In your quest for digital marketing excellence, you may have heard a term floating around – AdWords. What is it and how does it work?
If you’ve searched anything on Google before, you’ve probably seen AdWords in action whether you realized it or not. When you search a few keywords on Google, they usually trigger a specific advertisement. It’ll pop up as some of the top ads in the search results or on the right-hand side with the heading “Sponsored Links.” These are the results of AdWords.
AdWords is a service offered by Google and is how businesses can display ads on Google and Google’s advertising network. But how does it work for you as a business owner? And what’s the advantage?
First, you’d set up an advertising budget; with AdWords, you’re only charged when someone clicks on your ad. Next, you’d decide which of the keywords consumers search through Google you want to use in your advertisement. This is a very important step as AdWords focuses on these keywords.

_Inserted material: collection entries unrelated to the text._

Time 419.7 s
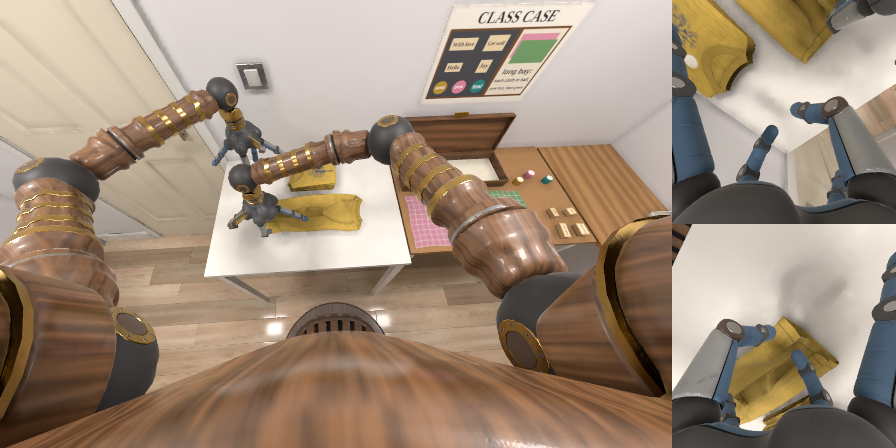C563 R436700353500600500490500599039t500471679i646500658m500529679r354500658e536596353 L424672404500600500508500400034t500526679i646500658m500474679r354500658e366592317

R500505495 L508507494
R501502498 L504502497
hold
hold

Now, here’s where it gets interesting. When a consumer begins typing certain words into their Google search engine (which just so happen to be the same keywords used in your advertisement), AdWords knows to pull up your business’s advertisement! If the consumer clicks on the ad, they are taken directly to your website. The benefit of AdWords is that businesses can get easy access to new consumers.
While AdWords users do pay per click, there are going to be competitors vying for the same ads and ad spots.
This is where the price per click can vary, and a “quality score” is used to determine who gets an ad and how much it costs. Quality score is determined by how relevant your ad is to the browser and how closely it matches the words they’ve searched. You can improve your quality score by making sure that your ad leads directly to a relevant page and your ads keywords are on brand.
Now, there are some who may dissuade business owners from using AdWords.
If you’re a smaller company, it can get really expensive to pay per click! And those clicks you’re paying for don’t guarantee a sell. It just guarantees they’ll make it to your site.
But there are others who will tout AdWords’ success and ultimately their own. Whether you decide to use their services or not, the takeaway message with AdWords is that keywords are important. This same principle applies to your own website and article search engine optimization.
If there is anything you can do to increase the success of your digital marketing, it’s to take a step back and evaluate your brand and product. Once you feel that you have a clear vision of what those are, come up with a short list of key terms that fit your objective and you can’t go wrong.
Because those ads redirect to your website, if you decide to go the AdWords route it’s also a good idea to step up your web design so that it further draws users in and is a pleasant experience for them.